From: Hannes Reinecke <hare@suse.de>
To: Al Viro <viro@ZenIV.linux.org.uk>,
Dan Williams <dan.j.williams@intel.com>
Cc: xfs@oss.sgi.com, linux-block@vger.kernel.org,
linux-nvdimm@ml01.01.org, Dave Chinner <david@fromorbit.com>,
Jens Axboe <axboe@fb.com>, Jan Kara <jack@suse.com>,
linux-fsdevel@vger.kernel.org,
Matthew Wilcox <willy@linux.intel.com>,
Ross Zwisler <ross.zwisler@linux.intel.com>
Subject: Re: [resend PATCH 1/3] block, fs: reliably communicate bdev end-of-life
Date: Mon, 11 Jan 2016 16:24:37 +0100 [thread overview]
Message-ID: <5693C935.3060701@suse.de> (raw)

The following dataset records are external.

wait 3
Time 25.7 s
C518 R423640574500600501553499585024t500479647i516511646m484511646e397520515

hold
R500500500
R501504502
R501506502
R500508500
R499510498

In-Reply-To: <20160109075414.GA5008@ZenIV.linux.org.uk>
On 01/09/2016 08:54 AM, Al Viro wrote:
> On Mon, Jan 04, 2016 at 10:20:05AM -0800, Dan Williams wrote:
>> Historically we have waited for filesystem specific heuristics to
>> attempt to guess when a block device is gone. Sometimes this works, but
>> in other cases the system can hang waiting for the fs to trigger its
>> shutdown protocol.
>>
>> The initial motivation for this investigation was to prevent DAX
>> mappings (direct mmap access to persistent memory) from leaking past the
>> lifetime of the hosting block device. However, Dave points out that
>> these shutdown operations are needed in other scenarios. Quoting Dave:
>>
>> For example, if we detect a free space corruption during allocation,
>> it is not safe to trust *any active mapping* because we can't trust
>> that we having handed out the same block to multiple owners. Hence
>> on such a filesystem shutdown, we have to prevent any new DAX
>> mapping from occurring and invalidate all existing mappings as we
>> cannot allow userspace to modify any data or metadata until we've
>> resolved the corruption situation.
>>
>> The current block device shutdown sequence of del_gendisk +
>> blk_cleanup_queue is problematic. We want to tell the fs after
>> blk_cleanup_queue that there is no possibility of recovery, but by that
>> time we have deleted partitions and lost the ability to find all the
>> super-blocks on a block device.
>>
>> Introduce del_gendisk_queue to trigger ->quiesce() and ->bdi_gone()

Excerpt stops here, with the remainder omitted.